Vector Symbolic Open Source Information Discovery
Cai Davies, Sam Meek, Philip Hawkins, Benomy Tutcher, Graham Bent,, Alun Preece

TL;DR
This paper introduces a novel integration of transformer models with vector symbolic architectures to enable efficient, low-bandwidth open source information discovery for complex government and multinational operations.
Contribution
It presents a new method combining transformers and VSA for semantic data alignment, suitable for low-bandwidth, high-security environments.
Findings
Demonstrated a proof-of-concept data discovery portal
Achieved minimal metadata curation and low communication bandwidth
Bridged low-TRL research to potential deployment
Abstract
Combined, joint, intra-governmental, inter-agency and multinational (CJIIM) operations require rapid data sharing without the bottlenecks of metadata curation and alignment.

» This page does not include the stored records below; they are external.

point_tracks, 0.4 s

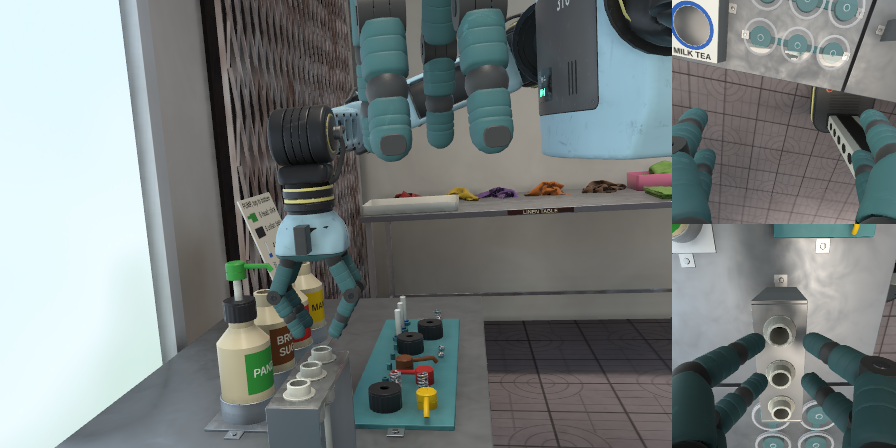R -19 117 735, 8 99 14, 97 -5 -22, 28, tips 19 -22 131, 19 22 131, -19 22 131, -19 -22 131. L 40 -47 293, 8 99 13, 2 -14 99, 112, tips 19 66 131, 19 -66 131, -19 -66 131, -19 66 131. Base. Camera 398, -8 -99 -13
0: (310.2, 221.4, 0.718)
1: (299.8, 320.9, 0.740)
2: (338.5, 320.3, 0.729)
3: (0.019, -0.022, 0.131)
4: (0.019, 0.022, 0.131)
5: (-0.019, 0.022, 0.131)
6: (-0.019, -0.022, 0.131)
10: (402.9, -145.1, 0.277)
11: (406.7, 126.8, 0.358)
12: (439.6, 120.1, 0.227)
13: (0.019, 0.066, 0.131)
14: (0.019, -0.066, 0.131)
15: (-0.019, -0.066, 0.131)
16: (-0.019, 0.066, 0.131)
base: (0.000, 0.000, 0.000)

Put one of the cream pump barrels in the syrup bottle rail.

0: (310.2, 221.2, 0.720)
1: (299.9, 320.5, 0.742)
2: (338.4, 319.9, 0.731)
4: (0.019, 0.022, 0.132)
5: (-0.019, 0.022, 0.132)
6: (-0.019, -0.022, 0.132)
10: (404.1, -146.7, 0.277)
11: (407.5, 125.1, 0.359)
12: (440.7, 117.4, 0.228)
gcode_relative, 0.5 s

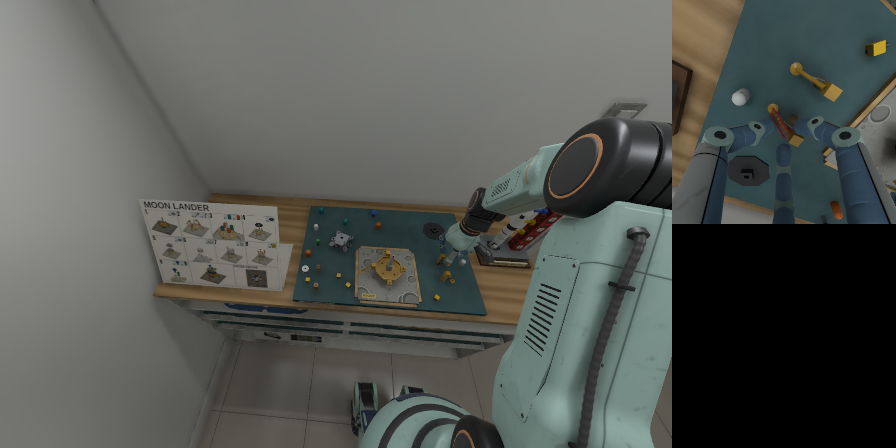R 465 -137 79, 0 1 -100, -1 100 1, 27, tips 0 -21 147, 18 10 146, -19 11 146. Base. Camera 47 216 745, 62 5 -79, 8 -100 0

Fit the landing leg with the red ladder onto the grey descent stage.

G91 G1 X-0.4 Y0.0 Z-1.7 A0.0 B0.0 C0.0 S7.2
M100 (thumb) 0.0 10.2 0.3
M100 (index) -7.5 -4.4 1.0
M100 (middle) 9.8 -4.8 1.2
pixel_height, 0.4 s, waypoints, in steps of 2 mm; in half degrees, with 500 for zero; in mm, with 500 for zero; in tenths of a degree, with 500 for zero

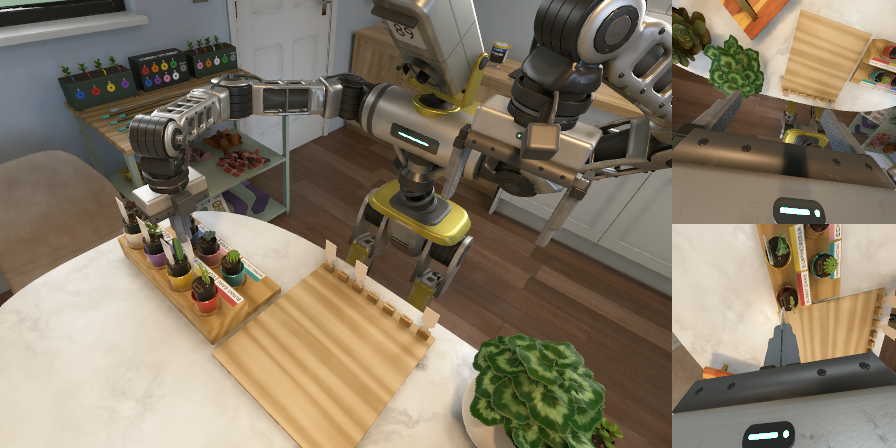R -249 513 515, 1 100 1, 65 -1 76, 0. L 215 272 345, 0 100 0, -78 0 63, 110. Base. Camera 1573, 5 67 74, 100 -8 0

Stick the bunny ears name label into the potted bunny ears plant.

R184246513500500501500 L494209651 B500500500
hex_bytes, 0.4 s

Curation and alignment is particularly infeasible for external open source information (OSINF), e.g., social media, which has become increasingly valuable in understanding unfolding situations. Large language models (transformers) facilitate semantic data and metadata alignment but are inefficient in CJIIM settings characterised as denied, degraded, intermittent and low bandwidth (DDIL). Vector symbolic architectures (VSA) support semantic information processing using highly compact binary vectors, typically 1-10k bits, suitable in a DDIL setting. We demonstrate a novel integration of transformer models with VSA, combining the power of the former for semantic matching with the compactness and representational…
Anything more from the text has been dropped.